101 Roti in 14 Tagen – Sri Lanka

Ich sitze in einem Café in Colombo und unter meinem Tisch ist gerade eine Ratte langgelaufen. Das Mädchen gegenüber schaut zu mir, sie hat die Ratte also auch gesehen. Sie hat dunkle Augen und noch dunkleres Haar. Ich blicke einen Moment zu spät nach hinten und kann nur noch einen langen Schwanz um die Ecke verschwinden sehen. Das war also kein so niedliches Exemplar wie unsere ehemalige Bordratte Rudolf… Jedes Land hat seine Eigenheiten, ob gut oder schlecht liegt wohl im Auge des Betrachters.


Bleiben wir noch eine Weile in diesem Café. Oder meinetwegen auch in einem anderen Café in Galle. Morgens und abends zieht es uns in diese stets rustikalen, für den Europäer nur im Grade des anscheinenden Verfalls unterscheidbaren Etablissements mit ihrem immer gleichen Angebot an Speisen: Roti mit Gemüse, Roti mit Ei, Roti mit Hühnchen und Roti ohne alles. Diese handlichen Teigrollen oder –ecken ähneln dem deutschen Eierkuchen, sind nur ohne Eier zubereitet. Vor Benni und mir steht dann also ein Tablett mit circa zehn Roti aus den oben genannten Kategorien. Daneben ein Glas Wasser, daneben eine Cola, weil wir das Wasser nicht trinken, daneben Chili- und Currysaucen und schließlich ein Serviettenhalter mit Zeitungspapier. Das macht 2 Seemänner satt und bei einem Preis von 1,50 Euro pro Person auch glücklich!
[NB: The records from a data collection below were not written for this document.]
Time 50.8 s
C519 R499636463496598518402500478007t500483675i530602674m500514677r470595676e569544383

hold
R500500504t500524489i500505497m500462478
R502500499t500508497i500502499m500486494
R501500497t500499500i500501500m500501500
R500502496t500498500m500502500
Sicherheitsbeamte am Hafeneingang

Vollgestopft machen wir uns auf unserem Roller auf den Nachhauseweg. Das Spirituosengeschäft hat nach neun Uhr leider nicht mehr geöffnet, also gibt es heute kein Bier auf dem Vorschiff. Am Eingang zum Hafen wartet dann schon wieder eine Armada aus Sicherheitsbeamten auf uns. Den ganzen Tag stehen sich dort fünf bis sieben Personen in Schichten professionell die Beine in den Bauch. Klar wird einem da langweilig und man fängt an die Segler zu gängeln. „Was hast Du da im Rucksack?“ – „Nichts.“ – „Kein Bier? Zigaretten?“ – „Nein, wir haben heute nur ein Seil für unser Boot gekauft.“ – „Hast du dafür eine Erlaubnis?“ – „Nein, brauch ich die etwa? Ist schließlich ein Seil und kein Sprengstoff…“ – „Ja, geh zu deinem Agenten und hol’ dir eine Erlaubnis. Oder hast du Whiskey?“ – „Nein… ich geh dann mal zu meinem Agenten, ja?!“ Fünf gestempelte Seiten und eine halbe Stunde später, dürfen wir dann die Schranke passieren. Allerdings ohne Roller. Der muss draußen bleiben, schließlich haben wir keine Erlaubnis dafür. Wir gehen noch eine viertel Stunde durch das verlassene Hafengelände, bis wir schließlich unsere Heimatbasis erreichen und müde in die Kojen fallen.

Fliegender Juwelier

Am nächsten Morgen werden wir unsanft von Geschrei auf dem Steg geweckt. Da steht ein hagerer alter Mann im weißen Kleid und wedelt mit einer Plastiktüte. Obwohl er so viele bunte Stempel in seinem Heft hat, die beweisen, dass er staatlich anerkannter Goldschmied ist, können wir uns für 75 Euro trotzdem keine Goldringe mit riesigen Klunkern leisten. Versuch das mal einem armen Mann beizubringen, wenn hinter dir deine Segelyacht steht…

Wir flüchten zum Frühstück, nicht ohne vorher am Hafenausgang wieder von den Sicherheitsbeamten gegängelt zu werden und bestellen das Übliche. Morgens steht da anstatt einer Cola dann Kaffee. Und spätestens jetzt sind alle Anstrengungen wieder vergessen: Morgens bei einem guten Schluck Kaffee mit den Augen auf der Brandung am Strand einfach die Seele baum… pfui Teufel! Och nö, ich hab vergessen „Ohne Milch und Zucker!“ zu sagen…

2 Gedanken zu „101 Roti in 14 Tagen – Sri Lanka“

  1. Wie liebe ich solche Beschreibungen von Beobachtungen! Klingt alles nicht so tourimäßig, aber das weckt Neugier auf euer Buch! Aber leichtes Leben ist etwas anderes, Jungs, gebt gut auf euch Acht!